Berikutnya, kampanye edukasi dan promosi tentang pentingnya konsumsi daging ayam ke ibu rumah tangga dan anak-anak. ”Secara umum konsumsi protein masyarakat Indonesia itu sudah tinggi tapi masih didominasi protein nabati, bukan hewani. Karena itu, kami mengkampanyekan konsumsi protein hewani murah, yaitu telur. Dengan mengonsumsi sebutir telur setiap hari sebenarnya membantu kecukupan protein hewani kita,” ulasnya.
BPN juga merilis konsep pangan ideal yaitu Pangan B2SA (Beragam, Bergizi, seimbang dan Aman). Pangan B2SA menggambarkan konsep makan yang benar dan sehat sesuai kebutuhan tubuh.
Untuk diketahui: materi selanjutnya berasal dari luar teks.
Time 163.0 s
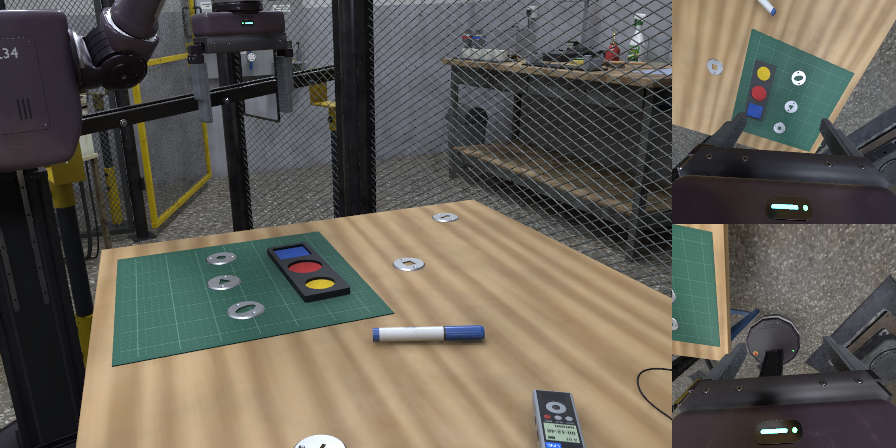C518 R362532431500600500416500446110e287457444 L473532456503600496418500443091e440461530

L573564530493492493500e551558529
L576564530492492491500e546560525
Setiap piring terdiri dari 1/3 makanan pokok seperti nasi, jagung, atau ubi kayu; 1/3 sayuran; 1/6 protein nabati dan hewani seperti kacang-kacangan, ikan, daging ayam, sapi, dan telur; dan 1/6 buah-buahan.
Untuk memasyarakatkan konsep tersebut, BPN membentuk kebun B2SA dilengkapi warung dan dapur kreasi menu B2SA. Kebun B2SA memanfaatkan lahan pekarangan dasawisma, PKK, sekolah, dan desa. Warung B2SA melibatkan BUMDes, sedangkan dapur B2SA menggandeng PKK dan kantin sekolah.
”Hasil olahan dari dapur dibagikan ke sekolah dan posyandu. Program akan mulai di Jawa Barat, Sulawesi Selatan, dan Lampung,” ucap Rinna.
Penerapan Pangan B2SA, sambung Lulusan S2 Universitas Brawijaya itu, bisa menyelesaikan masalah stunting. ”Dengan B2SA ini kami mengubah pola konsumsi masyarakat supaya mengonsumsi makanan yang beragam bergizi seimbang dan aman,” pungkasnya.